[207] These immense fluctuations in the market are probably caused by the Phylloxera vastatrix now devastating the Continent. Trieste alone, for instance, has of late years imported as much as twenty cargoes of 200 tons each (a total of 4000) per annum; and the unground sulphur sells at about £7, 10s. per ton as in England. The spread of the disease is likely to cause an increased demand.
[208] In 1864, according to Mr Consul Dennis, the author of Murray’s “Hand-book of Sicily,” the two most important mines of Girgenti were “La Crocella” and “Maudarazzi” near Comitine, belonging to Don Ignazio Genusardi. They yielded annually 140,000 quintals = 10,937½ tons, worth about £70,000, and gave constant employment to 700 hands (chiefly from the opposite town of Arragona), at the daily cost of about £60. The produce was shipped at the Mole of Girgenti, and the road was thronged day and night at certain seasons with loaded carts and beasts of burden, chiefly mules.
Caltanissetta, Serra di Falco, on Monte Carano, and St Cutaldo are villages in the heart of the sulphur district. “The scenery is wild and stern. The mountains are of rounded forms, always bare, here craggy, there browned with scorched herbage, and in parts tinged with red, yellow, and grey, by the heaps of ore and dross at the mouths. Corn will not thrive in the fumes of sulphur; what little cultivation is to be seen is generally in the bottoms of the valleys. The hills around St Cutaldo are burrowed with sulphur mines.”

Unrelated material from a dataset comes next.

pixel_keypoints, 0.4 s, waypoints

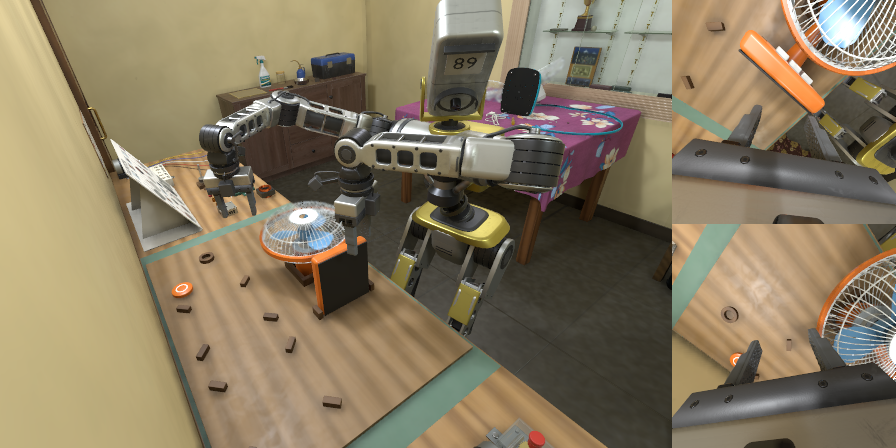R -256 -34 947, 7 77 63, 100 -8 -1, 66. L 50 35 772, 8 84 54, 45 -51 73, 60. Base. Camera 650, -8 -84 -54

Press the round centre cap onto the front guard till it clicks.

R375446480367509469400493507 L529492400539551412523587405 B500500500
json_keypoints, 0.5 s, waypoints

[209] In a recent report to the Italian Government, Sig. Parodi estimates that Sicilian sulphur will be exhausted in fifty to sixty years.
[210] Each ballata weighs 70 rotoli = 122½ lbs. avoir., and two are a mule-load.

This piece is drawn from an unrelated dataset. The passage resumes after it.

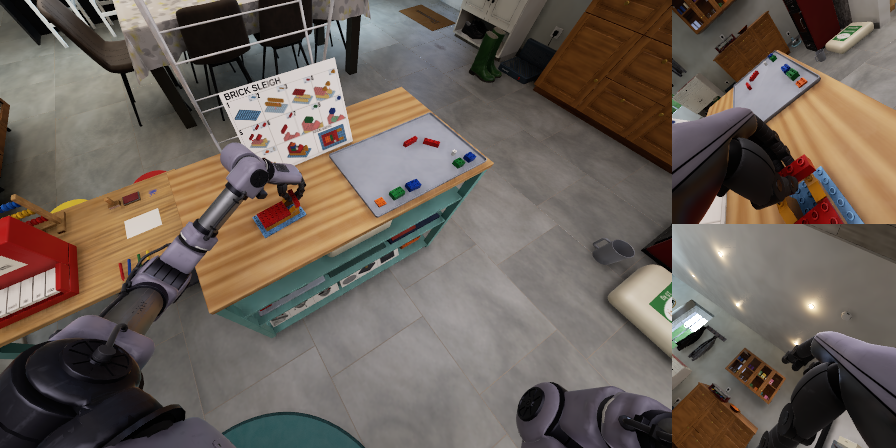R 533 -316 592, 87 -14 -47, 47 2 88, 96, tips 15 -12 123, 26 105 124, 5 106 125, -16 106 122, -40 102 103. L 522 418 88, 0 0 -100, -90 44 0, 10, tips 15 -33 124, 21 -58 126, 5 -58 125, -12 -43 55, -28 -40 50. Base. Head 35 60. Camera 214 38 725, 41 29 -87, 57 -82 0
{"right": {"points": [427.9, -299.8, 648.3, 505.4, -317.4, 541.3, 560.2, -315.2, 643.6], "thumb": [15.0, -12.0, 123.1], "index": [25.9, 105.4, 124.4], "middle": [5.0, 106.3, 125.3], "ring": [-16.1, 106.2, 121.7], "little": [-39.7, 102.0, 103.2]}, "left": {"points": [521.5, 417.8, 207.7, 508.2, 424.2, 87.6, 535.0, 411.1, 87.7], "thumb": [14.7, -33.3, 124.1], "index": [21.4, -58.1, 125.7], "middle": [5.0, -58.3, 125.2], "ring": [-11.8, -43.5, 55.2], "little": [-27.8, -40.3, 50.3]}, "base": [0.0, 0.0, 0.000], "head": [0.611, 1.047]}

[211] On the northern flank of the range, which, running from north-north-east to south-south-west, nearly bisects the island. It is a mean town in the mountains. Licata, the southern port, is nearest to the central mines.

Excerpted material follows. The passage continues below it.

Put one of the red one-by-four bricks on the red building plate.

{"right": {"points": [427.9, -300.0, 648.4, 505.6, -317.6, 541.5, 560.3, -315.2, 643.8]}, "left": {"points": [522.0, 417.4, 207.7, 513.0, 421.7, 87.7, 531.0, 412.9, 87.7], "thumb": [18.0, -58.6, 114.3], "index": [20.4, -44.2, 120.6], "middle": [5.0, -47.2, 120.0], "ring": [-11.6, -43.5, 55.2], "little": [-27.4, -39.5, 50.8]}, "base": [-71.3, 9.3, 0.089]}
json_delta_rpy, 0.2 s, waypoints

[212] Her chief exports are fruit, oil, and silk.
[213] “Trust” seems to be the beau ideal of trade where it has not been tried. I have seen its workings in Africa and in Iceland, and my experience is that it is a pis aller which gives more trouble than it is worth.
[214] Here it is not stated whether paper or specie “lire” are meant.
[215] It would be better to state that sulphur costing above £5 per ton cannot at present compete with pyrites; sold below that price it would soon drive its rival out of the market.